US attacks Yemen after operation against UK tanker in solidarity with Palestinians
US forces have attacked Yemen, hours after a British oil tanker was struck with a missile and set alight in the Gulf of Aden after transiting the Red Sea.
The US military’s Central Command (CENTCOM) said it had carried out a strike early Saturday morning on a Yemeni “anti-ship missile aimed into the Red Sea and which was prepared to launch.”
“Forces subsequently struck and destroyed the missile,” it added in a statement published on social media platform X, formerly known as Twitter.
On Friday evening, an oil tanker operated on behalf of the commodities group Trafigura was struck in the Red Sea by a missile, a company spokesperson said in a statement.
Yemen’s armed forces have declared US and British ships as legitimate targets after the two countries launched strikes at different locations across the Arab nation in support of Israel. Yemen has been targeting Israeli vessels in solidarity with the Palestinians in order to force Tel Aviv to stop its destructive war on Gaza.
The Marlin Luanda, a petroleum products tanker vessel, was struck by the missile in the Gulf of Aden. Firefighting equipment on board is being used to suppress a fire in one of the cargo tanks, the spokesperson said.
“We remain in contact with the vessel and are monitoring the situation carefully,” Trafigura, which has offices in Britain, said. “Military ships in the region are underway to provide assistance.”
Trafigura said the vessel is flagged under the Marshall Islands.
Yemeni Armed Forces later claimed responsibility for the attack, describing the vessel as a “British oil ship.”

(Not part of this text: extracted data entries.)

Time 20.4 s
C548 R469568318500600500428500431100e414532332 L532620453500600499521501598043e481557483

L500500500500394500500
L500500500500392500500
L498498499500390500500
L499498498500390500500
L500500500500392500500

Yemeni forces used a “number of appropriate naval missiles. The strike was direct and resulted in the burning of the vessel,” the Yemeni military spokesperson Yahya Saree said in a statement.
Earlier on Friday, Yemeni naval forces fired an anti-ship ballistic missile from Yemen towards the USS Carney destroyer in the Gulf of Aden, CENTCOM said.
Yemenis have declared their open support for Palestine’s struggle against the Israeli occupation since the regime launched a devastating war on Gaza on October 7 after the territory’s Palestinian resistance movements carried out a surprise retaliatory attack, dubbed Operation Al-Aqsa Storm, against the occupying entity.
The United States and United Kingdom have been carrying out strikes against Yemen after the Biden administration and its allies offered the Tel Aviv regime unqualified support, and said that Yemeni forces bear the consequences of their attacks against Israeli-owned ships or merchant vessels heading to the occupied territories.
Yemeni Armed Forces have said that they won’t stop their attacks until unrelenting Israeli ground and aerial offensives in Gaza, which have killed at least 26,083 people and wounded another 64,487 individuals, come to an end.
Leader of the Ansarullah resistance movement, Abdul-Malik al-Houthi, has said that it is “a great honor and blessing to be confronting America directly.”
The attacks have forced some of the world’s biggest shipping and oil companies to suspend transit through one of the world’s most important maritime trade routes.
Tankers are instead adding thousands of miles to international shipping routes by sailing around the continent of Africa rather than going through the Suez Canal.